« Entendez-vous la Terre ? », c’est le nom que porte la chronique réalisée par Fanny Gelin, étudiante en master Affaires Européennes à Sciences Po Bordeaux, qui décode pour vous chaque jeudi l’actualité environnementale de l’Union européenne.
Quels ont été les moments verts de la semaine qui vient de s’écouler ? On en discute tout de suite avec Fanny Gelin. Bonjour et bienvenue ! Alors, dites-moi : que nous dit la Terre cette semaine ?
La Terre nous parle obsolescence programmée cette semaine. L’entreprise Microsoft a récemment annoncé qu’elle cessera d’assurer gratuitement les mises à jour de son logiciel Windows 10 à compter du 14 octobre prochain. L’objectif : forcer les utilisateurs à passer à son dernier-né Windows 11. Le problème, c’est que près de 400 millions d’ordinateurs dans le monde sont concernés et pourraient être jetés à la poubelle alors même qu’ils sont en parfait état de fonctionnement.
C’est problématique en effet… N’y a-t-il pas d’alternatives ?
Il existe effectivement trois solutions pour continuer à utiliser Windows 10 : ne rien faire mais avec un risque important de failles de sécurité et de cyberattaques, obtenir un sursis en payant un abonnement à 26€ par an ou bien acheter un nouvel ordinateur. On voit bien que le choix reste limité. En réalité, les utilisateurs n’ont pas le choix : ils seront rapidement forcés de remplacer leur équipement électronique. Que ce soit du point de vue financier ou écologique, cette mesure serait désastreuse.
Désastreuse, c’est-à-dire ?
Eh bien, pour vous donner un exemple, l’association Halte l’obsolescence programmée estime que cette fin des mises à jour logicielles entraînerait un coût d’environ 10,4 milliards d’euros pour les internautes à l’échelle mondiale. Et en plus de peser lourdement sur le budget des administrations et des ménages les plus modestes, ce remplacement massif d’ordinateurs fonctionnels mais obsolètes représenterait plus de 70 millions de tonnes de gaz à effet de serre et l’équivalent du poids de près de 32 000 tours Eiffel de matières premières extraites, notamment de métaux rares. Autant de déchets électroniques que l’on ne peut pas se permettre de créer dans un contexte de crise climatique.
Justement, j’ai cru comprendre qu’une pétition avait été lancée pour contrer cette mesure.

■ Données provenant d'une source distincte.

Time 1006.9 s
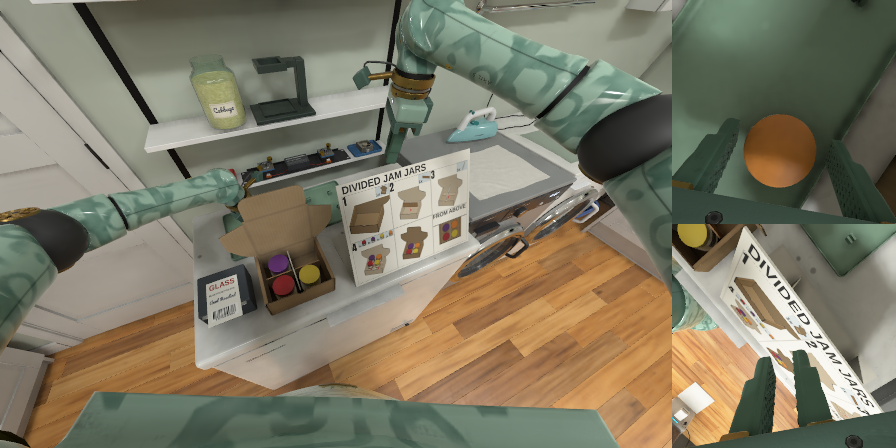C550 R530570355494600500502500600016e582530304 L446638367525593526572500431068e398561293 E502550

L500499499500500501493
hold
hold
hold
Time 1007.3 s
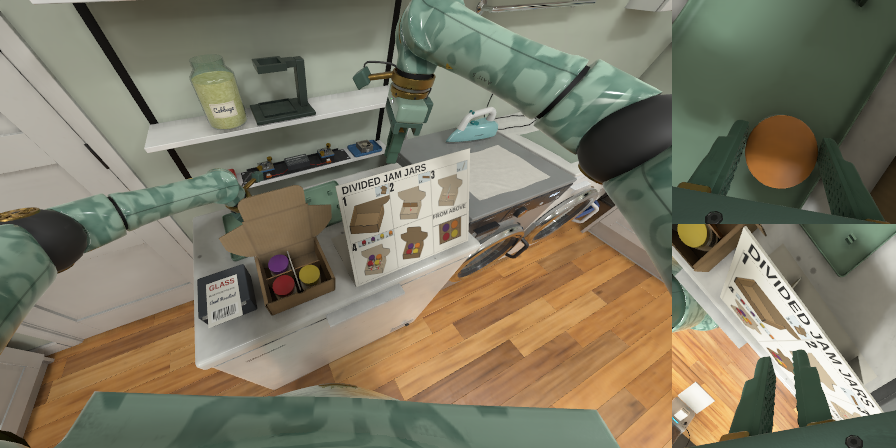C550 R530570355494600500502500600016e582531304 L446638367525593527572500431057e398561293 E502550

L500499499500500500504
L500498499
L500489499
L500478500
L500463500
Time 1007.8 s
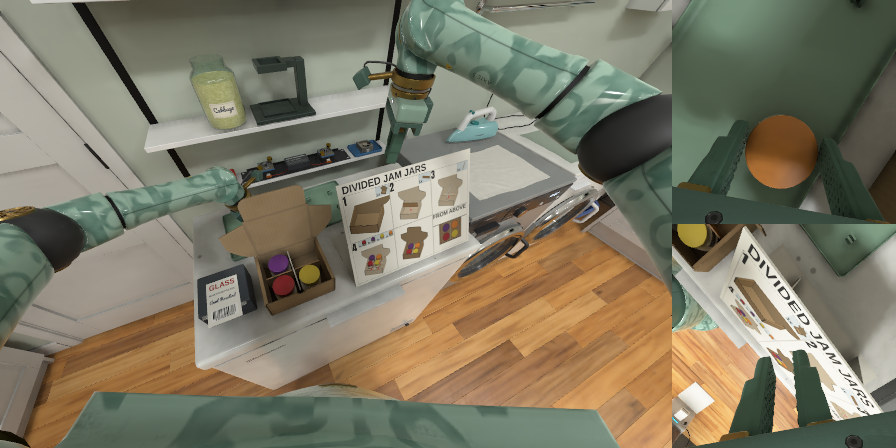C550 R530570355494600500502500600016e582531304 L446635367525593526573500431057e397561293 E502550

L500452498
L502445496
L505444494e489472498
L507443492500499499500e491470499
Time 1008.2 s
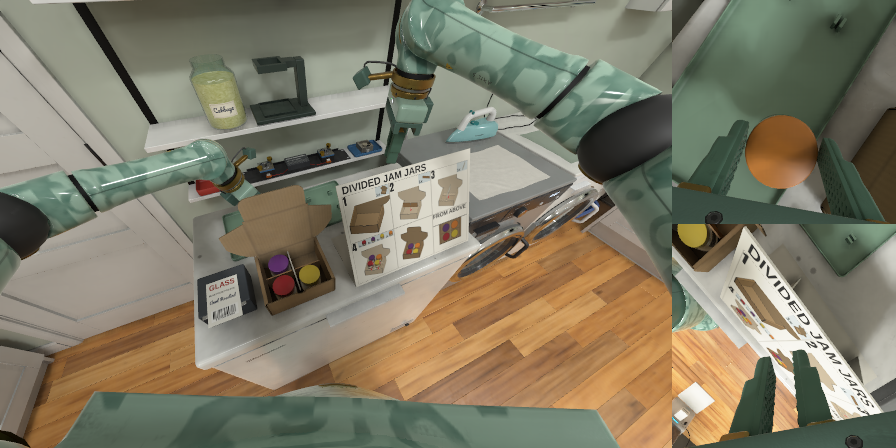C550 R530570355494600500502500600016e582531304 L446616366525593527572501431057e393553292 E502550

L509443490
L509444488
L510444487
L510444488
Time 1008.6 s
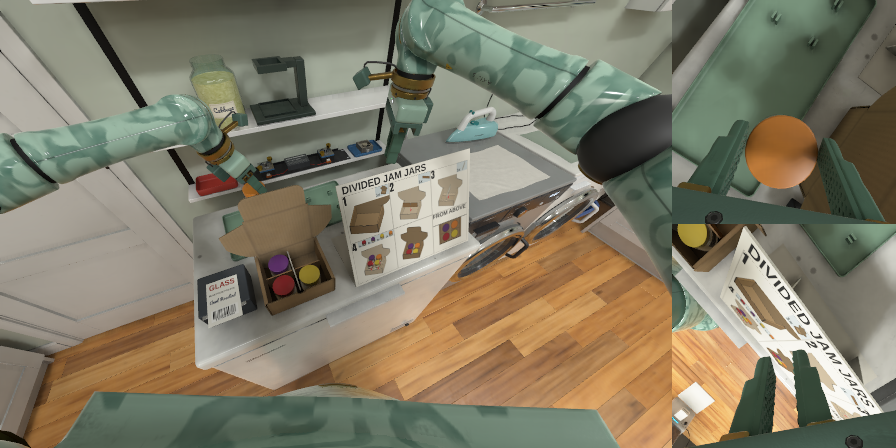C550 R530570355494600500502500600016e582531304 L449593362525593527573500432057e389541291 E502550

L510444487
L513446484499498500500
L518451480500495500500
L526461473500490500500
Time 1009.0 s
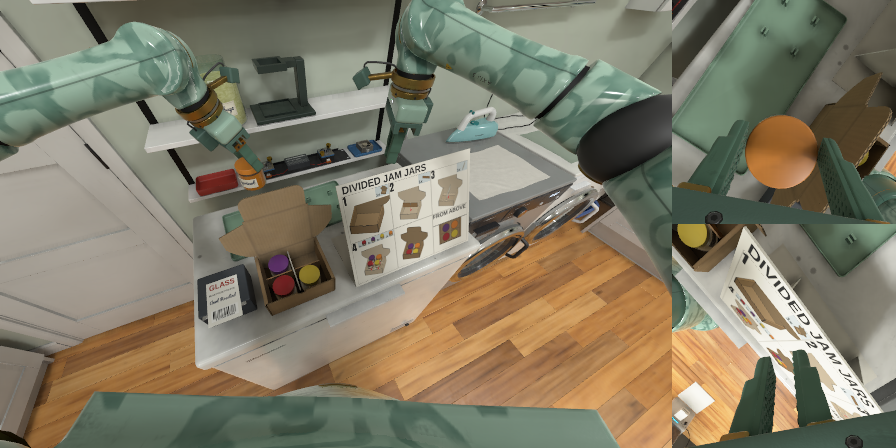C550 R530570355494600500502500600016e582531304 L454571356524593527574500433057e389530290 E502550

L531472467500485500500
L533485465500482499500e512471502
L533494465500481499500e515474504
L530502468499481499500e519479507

Effectivement. Plusieurs entreprises et associations comme UFC-Que Choisir, France Nature Environnement, Emmaüs ou les Amis de la Terre se sont fédérées pour former la coalition Non à la taxe Windows. Leur première action a été de lancer une pétition pour contraindre Microsoft à continuer les mises à jour gratuites au moins jusqu’en 2030. Et cette action a fonctionné puisque Microsoft a finalement accordé une année supplémentaire de mises à jour gratuites aux citoyens européens.
Est-ce que cette concession a un rapport avec la réglementation européenne en matière d’obsolescence programmée ?
C’est plus que probable. En effet, un règlement sur l’écoconception pour des produits durables a été adopté en 2024. Et ce règlement comprend l’interdiction de l’obsolescence programmée à l’échelle de l’UE, notamment via l’obligation de mises à jour logicielles garantissant que les appareils électroniques ne deviennent pas prématurément obsolètes. En théorie, si l’on s’en tient à ce règlement, l’annonce de Microsoft pourrait être contraire au droit européen. La perspective de possibles actions en justice a sûrement conduit l’entreprise à lâcher du lest.
Mais même si les Européens disposent d’un sursis temporaire, le problème de fond est toujours présent. Ne peut-on pas aussi agir à l’échelle individuelle ?
Bien sûr. Il est possible de sortir de notre dépendance envers les géants du numérique en se tournant vers des systèmes d’exploitation libre qui ne dépendent pas des mises à jour logicielles du fabricant. Par exemple, le site l’Agenda du Libre propose des événements dans toute la France pour apprendre à installer des logiciels open source comme Linux. Face à l’ultimatum de l’obsolescence programmée, il s’agit avant tout de s’extirper de l’illusion d’une absence de choix car nous restons toujours libres de penser autrement.
Merci Fanny. Je rappelle que vous êtes étudiante en master Affaires Européennes à Sciences Po Bordeaux.
Un entretien réalisé par Laurence Aubron.